Bio
A Professor of Medicine who started his cardiology career at the USAF School of Aerospace Medicine performing cardiac screening of pilots, astronauts and military athletes. He is an international expert in clinical exercise physiology, ECGs, screening and the exercise sciences. He is a co-author of the textbook “Exercise and the Heart. Since 1992, he has been the major consultant to Stanford Sports Medicine and participated in the pre-participation exam of all Stanford athletes and professional teams in their care. He led the writing group for the first international document to specify the ECG criteria that lower the false positive rate for screening athletes for sudden cardiac death and has been a participant in the two Seattle Criteria meetings. He is a coauthor of a chapter in the Olympic Committee 2017 Cardiology Manual. He has maintained an educational web page (www.cardiology.org since 2008. He initiated the program of ECG screening at Stanford which is now mandated by the Athletic Department. He was Director of the Sports Cardiology clinic but now he is a consultant. His memoir can be seen at https://medium.com/@vicmdatg
His amateur athletic experience includes lettering in collegiate tennis, playing intramural sports, running in slow 10k’s and over 15 Marathons. His “fastest” marathon was the “Avenue of the Giants” in 3 hours and 3 minutes. He has cycled down the coast to LA 4 times and used to climb Old La Honda often. He now walks his 10,000 steps daily with dogs by the beach.

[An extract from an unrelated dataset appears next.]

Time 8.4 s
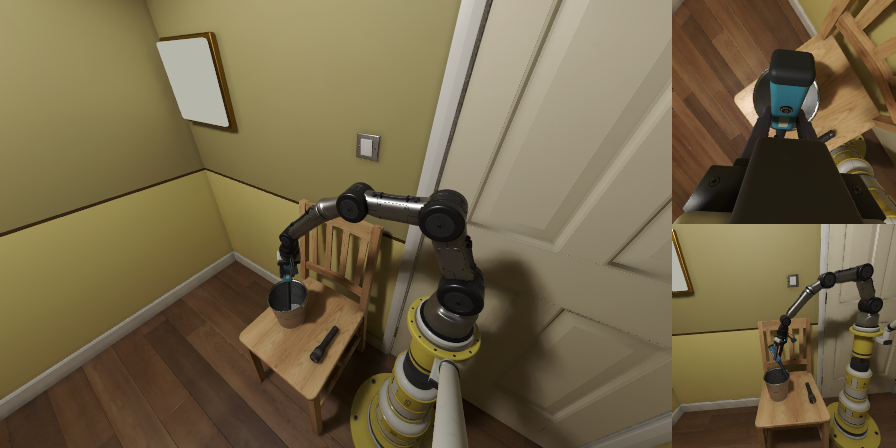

As a person who enjoys exercise and competition, he has a profound appreciation and respect for everyone’s freedom to exercise to the intensity and level important to them whether they have a heart condition or not.
Contributions to Science
* Sports Cardiology – For the past 22 years he has been the Cardiology Consultant for the Stanford Sports program and from 2015 till 2019, the Director of the Stanford Sports Cardiology Clinic. His group has contributed to recent advancements in sports cardiology and has presented data regarding the application of ECG screening and of the cause of sudden cardiac death in athletes.
* Screening of Asymptomatic USAF Aircrewmen – While Director of CV research and LtCol at the USAF School of Medicine (1972-1977), he presented seminal data on the angiographic findings and follow up of aircrewmen with abnormal ECGs and abnormal exercise tests.
* The Cardiovascular Effects of Cardiac Rehabilitation (PERFEXT) – While Director of Cardiac Rehabilitation at University Hospital and The San Diego VA (1977-1983), he was PI of an NHLBI funded randomized trial of Cardiac Rehabilitation.
* Prognostic Studies in Veterans – While Chief of Cardiology at the LBVAMC, he developed the cardiology data bases for follow up studies of Veterans who had ECGs and exercise tests. The techniques perfected were the basis for the VETs treadmill studies and the ECG studies that are still on-going. These studies led to literally hundreds of peer review publications in major journals.
* VA Co-operative Study of Quantitative Exercise Testing and Angiography (QUEXTA) He was the originator and Co PI for this study which applied computer techniques to both exercise testing and coronary angiography. It is seminal in that it removed work up bias by requiring patients with chest pain who agreed to both exercise testing and coronary angiography prior to any testing.